CompanyMarch 8, 2022

Monitoring for Machine Learning: A New Kind of Software Service

Monitoring for Machine Learning: A New Kind of Software Service

“Data-driven” has become something of a buzzword in many industries today. However, not every company that claims to be data-driven is actually making decisions based on their data. And many of those who are, risk making those decisions on unreliable data. This is the root of the problem that Elena Samuylova is trying to solve with her company Evidently AI.

Evidently AI builds tools to analyze and monitor machine learning (ML) models. These tools are all open source and designed to be used by experts as well as casual users. For Samuylova, the casual users pose “a very interesting design problem” and one that has enormous potential in the market. In order to solve it, Evidently AI has joined the startup accelerator Y Combinator.

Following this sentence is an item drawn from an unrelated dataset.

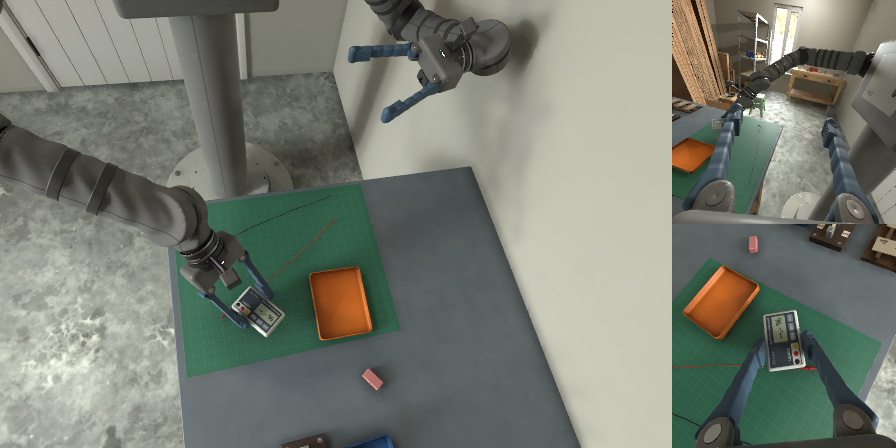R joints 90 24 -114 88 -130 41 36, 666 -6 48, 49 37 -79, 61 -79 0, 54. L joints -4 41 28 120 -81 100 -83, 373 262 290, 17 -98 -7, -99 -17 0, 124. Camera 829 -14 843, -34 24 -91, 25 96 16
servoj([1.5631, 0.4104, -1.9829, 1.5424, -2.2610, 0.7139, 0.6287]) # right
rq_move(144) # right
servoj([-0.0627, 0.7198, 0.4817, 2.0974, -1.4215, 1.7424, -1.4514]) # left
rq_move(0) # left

Samuylova is a strong proponent of open source. On the Open Source Data podcast, she noted that one of the things she likes the most about open source is the way the community helps solve big problems that affect all of us.

How ML monitoring differs from other types of software monitoring services

With the usual software-as-a-service (SaaS) solution, monitoring is a key part of ensuring that you’re meeting your service-level objectives like availability for example. However, monitoring ML processes adds an extra layer of complexity to monitoring. 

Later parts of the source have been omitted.